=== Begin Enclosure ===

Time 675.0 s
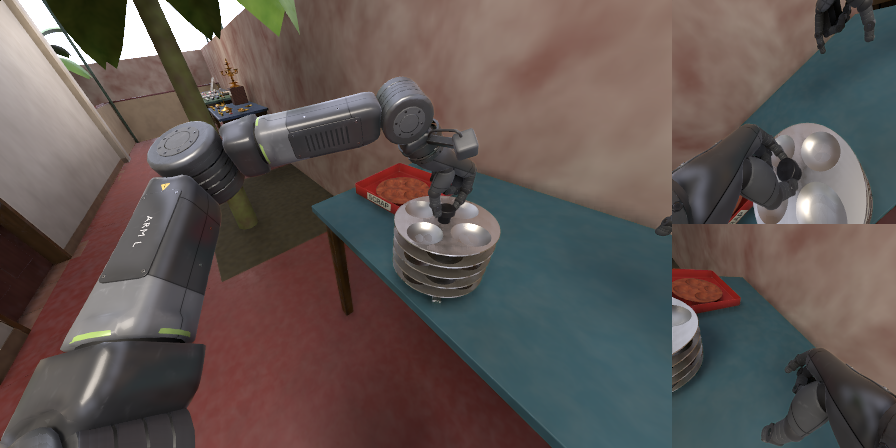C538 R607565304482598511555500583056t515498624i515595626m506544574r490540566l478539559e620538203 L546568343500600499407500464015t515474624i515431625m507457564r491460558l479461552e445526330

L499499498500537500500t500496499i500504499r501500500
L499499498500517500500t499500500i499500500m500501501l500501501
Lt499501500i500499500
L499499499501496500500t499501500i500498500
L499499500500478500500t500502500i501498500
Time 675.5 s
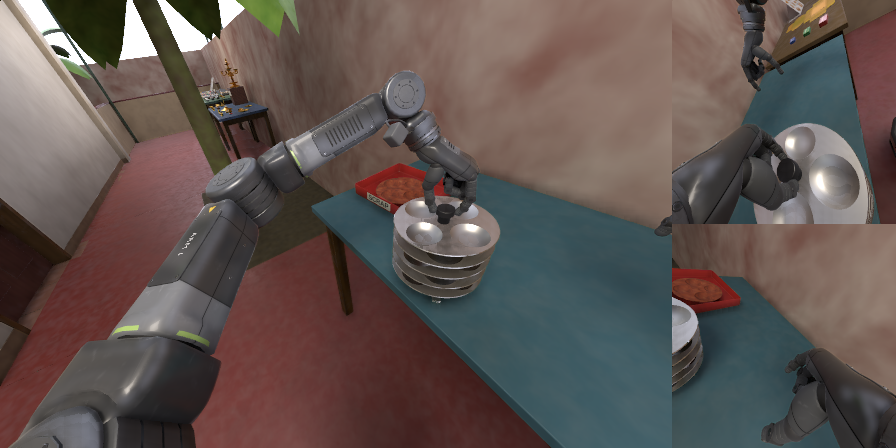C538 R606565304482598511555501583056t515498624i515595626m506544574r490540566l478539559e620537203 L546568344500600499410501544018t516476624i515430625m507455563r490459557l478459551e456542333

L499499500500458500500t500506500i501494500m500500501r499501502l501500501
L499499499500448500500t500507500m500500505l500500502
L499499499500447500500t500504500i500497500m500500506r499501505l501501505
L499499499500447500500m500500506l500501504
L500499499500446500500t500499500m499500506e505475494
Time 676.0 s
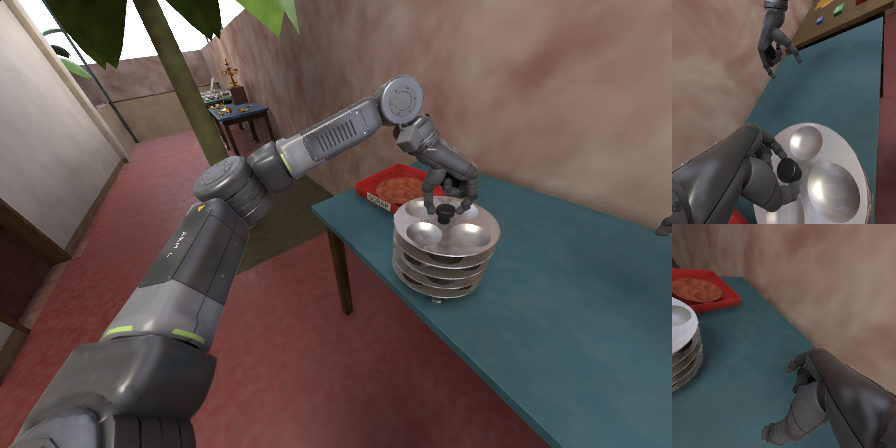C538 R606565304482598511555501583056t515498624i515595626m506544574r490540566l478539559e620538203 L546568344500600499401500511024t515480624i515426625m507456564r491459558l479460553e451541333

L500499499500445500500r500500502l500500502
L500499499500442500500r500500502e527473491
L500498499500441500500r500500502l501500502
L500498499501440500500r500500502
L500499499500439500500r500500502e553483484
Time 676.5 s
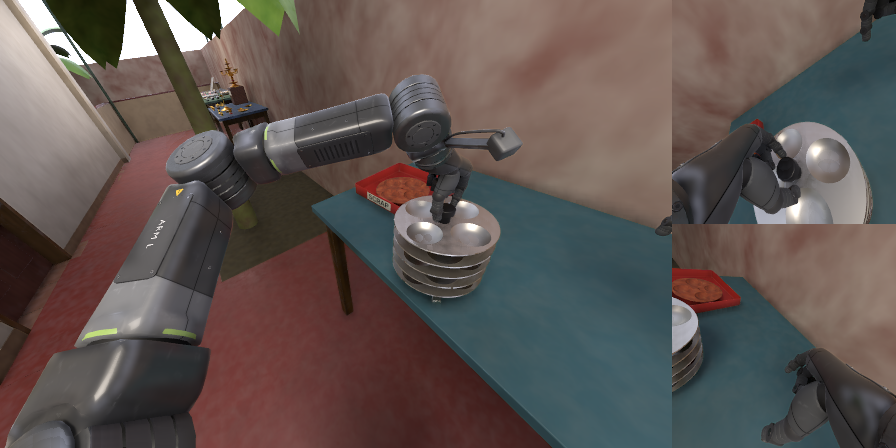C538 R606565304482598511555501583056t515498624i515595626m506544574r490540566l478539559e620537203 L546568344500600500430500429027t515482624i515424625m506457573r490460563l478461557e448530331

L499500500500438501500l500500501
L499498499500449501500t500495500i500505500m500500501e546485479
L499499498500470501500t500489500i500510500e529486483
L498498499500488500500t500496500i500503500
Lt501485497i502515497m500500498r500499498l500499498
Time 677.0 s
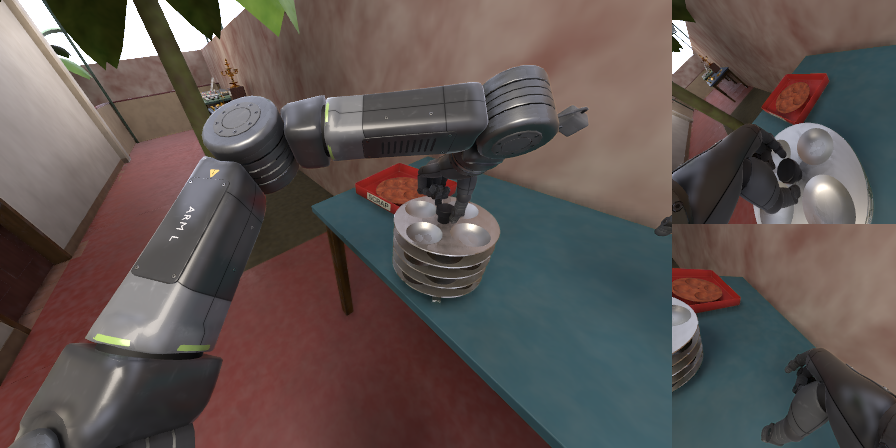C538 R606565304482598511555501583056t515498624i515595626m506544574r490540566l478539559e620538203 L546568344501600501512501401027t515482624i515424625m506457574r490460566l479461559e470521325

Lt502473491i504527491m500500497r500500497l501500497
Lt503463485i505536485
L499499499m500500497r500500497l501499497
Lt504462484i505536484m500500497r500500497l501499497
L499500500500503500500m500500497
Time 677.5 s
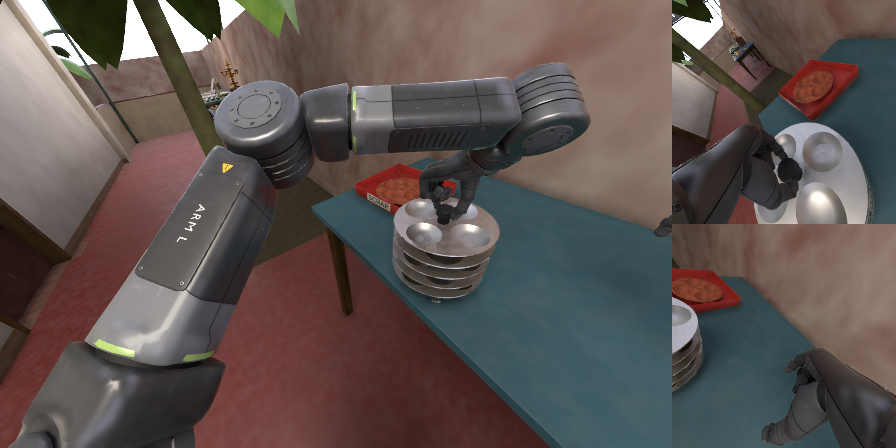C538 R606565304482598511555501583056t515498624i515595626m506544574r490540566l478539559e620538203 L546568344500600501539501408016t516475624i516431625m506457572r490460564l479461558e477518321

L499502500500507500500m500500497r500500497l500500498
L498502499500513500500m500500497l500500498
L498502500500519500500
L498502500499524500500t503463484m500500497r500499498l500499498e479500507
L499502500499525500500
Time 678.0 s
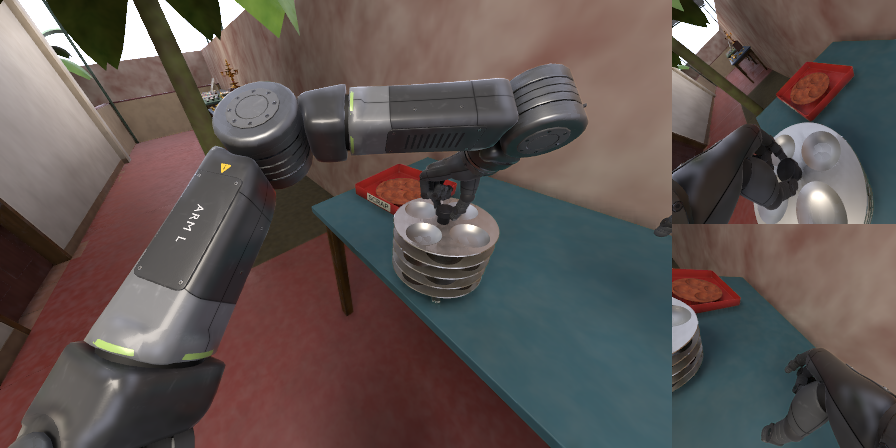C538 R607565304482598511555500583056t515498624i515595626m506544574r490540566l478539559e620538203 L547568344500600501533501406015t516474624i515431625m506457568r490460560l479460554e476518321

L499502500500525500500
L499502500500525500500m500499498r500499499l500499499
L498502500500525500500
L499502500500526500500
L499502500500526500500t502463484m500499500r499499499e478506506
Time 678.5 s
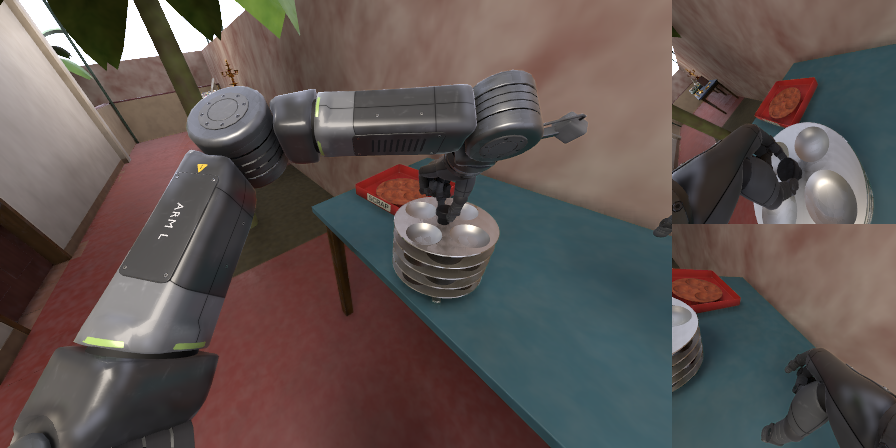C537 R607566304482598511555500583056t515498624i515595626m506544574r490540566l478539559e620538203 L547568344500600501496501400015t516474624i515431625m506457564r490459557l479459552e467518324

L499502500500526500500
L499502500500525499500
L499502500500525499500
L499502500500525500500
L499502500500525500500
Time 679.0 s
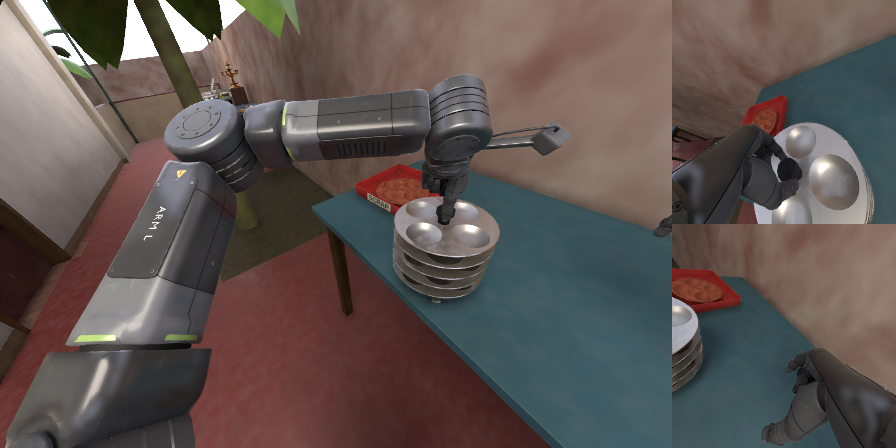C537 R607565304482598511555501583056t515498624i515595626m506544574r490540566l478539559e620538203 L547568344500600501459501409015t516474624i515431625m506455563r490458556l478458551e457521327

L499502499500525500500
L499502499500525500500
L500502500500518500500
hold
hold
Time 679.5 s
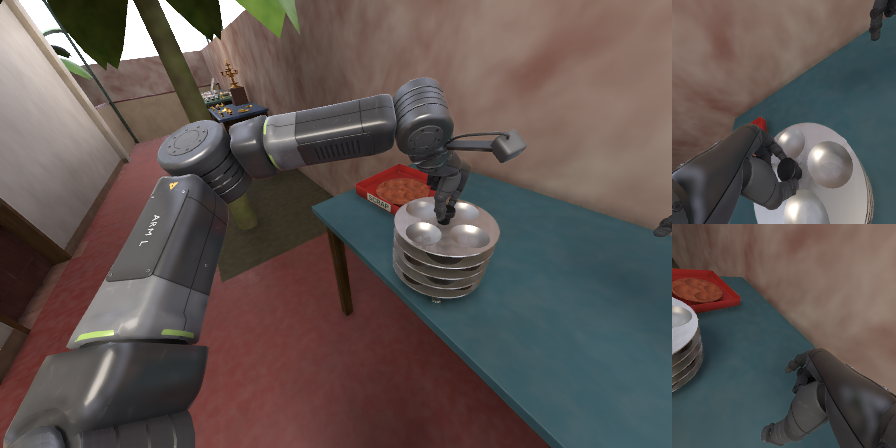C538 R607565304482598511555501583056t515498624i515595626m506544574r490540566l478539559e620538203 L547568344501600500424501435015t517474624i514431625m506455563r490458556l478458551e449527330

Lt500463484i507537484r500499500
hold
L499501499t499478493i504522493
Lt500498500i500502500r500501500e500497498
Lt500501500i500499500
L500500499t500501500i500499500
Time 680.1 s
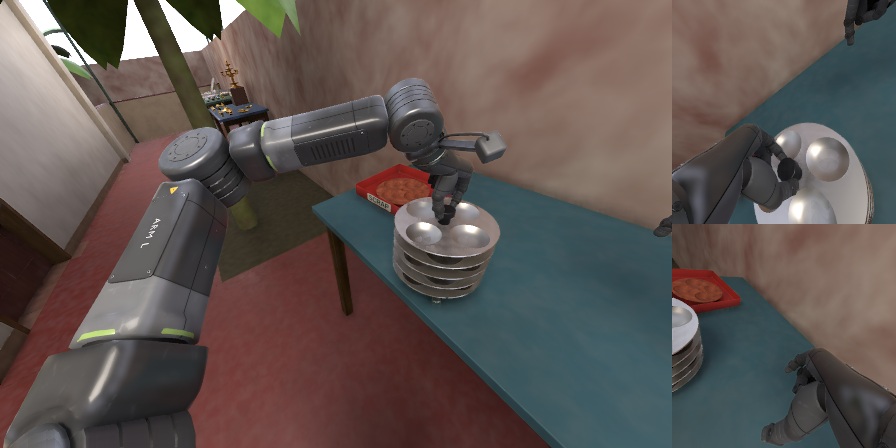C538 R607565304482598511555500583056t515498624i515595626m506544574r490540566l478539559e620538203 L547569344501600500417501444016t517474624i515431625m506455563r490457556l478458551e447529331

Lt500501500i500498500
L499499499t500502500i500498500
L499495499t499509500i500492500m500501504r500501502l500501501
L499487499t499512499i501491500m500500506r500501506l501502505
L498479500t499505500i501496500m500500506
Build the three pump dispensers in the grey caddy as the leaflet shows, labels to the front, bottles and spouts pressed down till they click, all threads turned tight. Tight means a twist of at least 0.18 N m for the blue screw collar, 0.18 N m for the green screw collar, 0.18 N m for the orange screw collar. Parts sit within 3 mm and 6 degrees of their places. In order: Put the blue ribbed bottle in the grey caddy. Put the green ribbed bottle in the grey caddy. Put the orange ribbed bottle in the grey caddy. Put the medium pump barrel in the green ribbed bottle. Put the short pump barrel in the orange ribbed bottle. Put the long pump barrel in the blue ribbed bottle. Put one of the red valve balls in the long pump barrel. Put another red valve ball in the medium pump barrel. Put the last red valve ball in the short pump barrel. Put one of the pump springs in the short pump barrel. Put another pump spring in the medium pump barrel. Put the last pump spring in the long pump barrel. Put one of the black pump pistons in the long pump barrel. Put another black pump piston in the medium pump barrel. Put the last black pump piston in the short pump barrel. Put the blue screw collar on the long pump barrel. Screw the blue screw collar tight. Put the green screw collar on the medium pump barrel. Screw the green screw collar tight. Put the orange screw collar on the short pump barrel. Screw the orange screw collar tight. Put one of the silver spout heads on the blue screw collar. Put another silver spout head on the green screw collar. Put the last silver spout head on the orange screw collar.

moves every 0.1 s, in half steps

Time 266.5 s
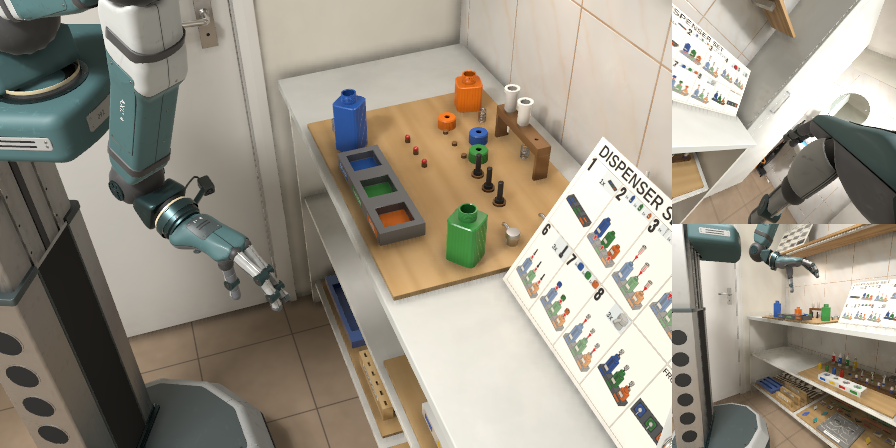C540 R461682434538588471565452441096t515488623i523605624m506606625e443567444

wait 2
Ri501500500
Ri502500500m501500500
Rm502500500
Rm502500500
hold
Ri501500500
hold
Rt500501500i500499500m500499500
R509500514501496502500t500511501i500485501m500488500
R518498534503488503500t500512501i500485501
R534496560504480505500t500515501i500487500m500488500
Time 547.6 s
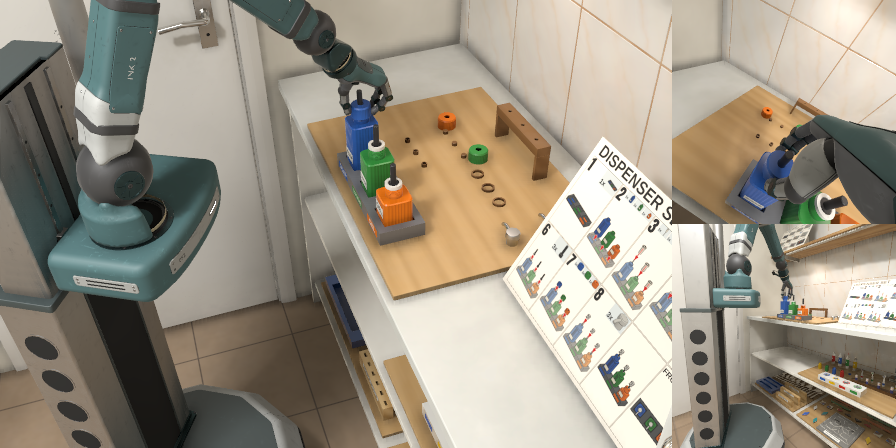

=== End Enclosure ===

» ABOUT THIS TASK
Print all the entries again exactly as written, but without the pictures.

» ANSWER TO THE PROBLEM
Time 675.0 s
C538 R607565304482598511555500583056t515498624i515595626m506544574r490540566l478539559e620538203 L546568343500600499407500464015t515474624i515431625m507457564r491460558l479461552e445526330

L499499498500537500500t500496499i500504499r501500500
L499499498500517500500t499500500i499500500m500501501l500501501
Lt499501500i500499500
L499499499501496500500t499501500i500498500
L499499500500478500500t500502500i501498500
Time 675.5 s
C538 R606565304482598511555501583056t515498624i515595626m506544574r490540566l478539559e620537203 L546568344500600499410501544018t516476624i515430625m507455563r490459557l478459551e456542333

L499499500500458500500t500506500i501494500m500500501r499501502l501500501
L499499499500448500500t500507500m500500505l500500502
L499499499500447500500t500504500i500497500m500500506r499501505l501501505
L499499499500447500500m500500506l500501504
L500499499500446500500t500499500m499500506e505475494
Time 676.0 s
C538 R606565304482598511555501583056t515498624i515595626m506544574r490540566l478539559e620538203 L546568344500600499401500511024t515480624i515426625m507456564r491459558l479460553e451541333

L500499499500445500500r500500502l500500502
L500499499500442500500r500500502e527473491
L500498499500441500500r500500502l501500502
L500498499501440500500r500500502
L500499499500439500500r500500502e553483484
Time 676.5 s
C538 R606565304482598511555501583056t515498624i515595626m506544574r490540566l478539559e620537203 L546568344500600500430500429027t515482624i515424625m506457573r490460563l478461557e448530331

L499500500500438501500l500500501
L499498499500449501500t500495500i500505500m500500501e546485479
L499499498500470501500t500489500i500510500e529486483
L498498499500488500500t500496500i500503500
Lt501485497i502515497m500500498r500499498l500499498
Time 677.0 s
C538 R606565304482598511555501583056t515498624i515595626m506544574r490540566l478539559e620538203 L546568344501600501512501401027t515482624i515424625m506457574r490460566l479461559e470521325

Lt502473491i504527491m500500497r500500497l501500497
Lt503463485i505536485
L499499499m500500497r500500497l501499497
Lt504462484i505536484m500500497r500500497l501499497
L499500500500503500500m500500497
Time 677.5 s
C538 R606565304482598511555501583056t515498624i515595626m506544574r490540566l478539559e620538203 L546568344500600501539501408016t516475624i516431625m506457572r490460564l479461558e477518321

L499502500500507500500m500500497r500500497l500500498
L498502499500513500500m500500497l500500498
L498502500500519500500
L498502500499524500500t503463484m500500497r500499498l500499498e479500507
L499502500499525500500
Time 678.0 s
C538 R607565304482598511555500583056t515498624i515595626m506544574r490540566l478539559e620538203 L547568344500600501533501406015t516474624i515431625m506457568r490460560l479460554e476518321

L499502500500525500500
L499502500500525500500m500499498r500499499l500499499
L498502500500525500500
L499502500500526500500
L499502500500526500500t502463484m500499500r499499499e478506506
Time 678.5 s
C537 R607566304482598511555500583056t515498624i515595626m506544574r490540566l478539559e620538203 L547568344500600501496501400015t516474624i515431625m506457564r490459557l479459552e467518324

L499502500500526500500
L499502500500525499500
L499502500500525499500
L499502500500525500500
L499502500500525500500
Time 679.0 s
C537 R607565304482598511555501583056t515498624i515595626m506544574r490540566l478539559e620538203 L547568344500600501459501409015t516474624i515431625m506455563r490458556l478458551e457521327

L499502499500525500500
L499502499500525500500
L500502500500518500500
hold
hold
Time 679.5 s
C538 R607565304482598511555501583056t515498624i515595626m506544574r490540566l478539559e620538203 L547568344501600500424501435015t517474624i514431625m506455563r490458556l478458551e449527330

Lt500463484i507537484r500499500
hold
L499501499t499478493i504522493
Lt500498500i500502500r500501500e500497498
Lt500501500i500499500
L500500499t500501500i500499500
Time 680.1 s
C538 R607565304482598511555500583056t515498624i515595626m506544574r490540566l478539559e620538203 L547569344501600500417501444016t517474624i515431625m506455563r490457556l478458551e447529331

Lt500501500i500498500
L499499499t500502500i500498500
L499495499t499509500i500492500m500501504r500501502l500501501
L499487499t499512499i501491500m500500506r500501506l501502505
L498479500t499505500i501496500m500500506
Build the three pump dispensers in the grey caddy as the leaflet shows, labels to the front, bottles and spouts pressed down till they click, all threads turned tight. Tight means a twist of at least 0.18 N m for the blue screw collar, 0.18 N m for the green screw collar, 0.18 N m for the orange screw collar. Parts sit within 3 mm and 6 degrees of their places. In order: Put the blue ribbed bottle in the grey caddy. Put the green ribbed bottle in the grey caddy. Put the orange ribbed bottle in the grey caddy. Put the medium pump barrel in the green ribbed bottle. Put the short pump barrel in the orange ribbed bottle. Put the long pump barrel in the blue ribbed bottle. Put one of the red valve balls in the long pump barrel. Put another red valve ball in the medium pump barrel. Put the last red valve ball in the short pump barrel. Put one of the pump springs in the short pump barrel. Put another pump spring in the medium pump barrel. Put the last pump spring in the long pump barrel. Put one of the black pump pistons in the long pump barrel. Put another black pump piston in the medium pump barrel. Put the last black pump piston in the short pump barrel. Put the blue screw collar on the long pump barrel. Screw the blue screw collar tight. Put the green screw collar on the medium pump barrel. Screw the green screw collar tight. Put the orange screw collar on the short pump barrel. Screw the orange screw collar tight. Put one of the silver spout heads on the blue screw collar. Put another silver spout head on the green screw collar. Put the last silver spout head on the orange screw collar.

moves every 0.1 s, in half steps

Time 266.5 s
C540 R461682434538588471565452441096t515488623i523605624m506606625e443567444

wait 2
Ri501500500
Ri502500500m501500500
Rm502500500
Rm502500500
hold
Ri501500500
hold
Rt500501500i500499500m500499500
R509500514501496502500t500511501i500485501m500488500
R518498534503488503500t500512501i500485501
R534496560504480505500t500515501i500487500m500488500
Time 547.6 s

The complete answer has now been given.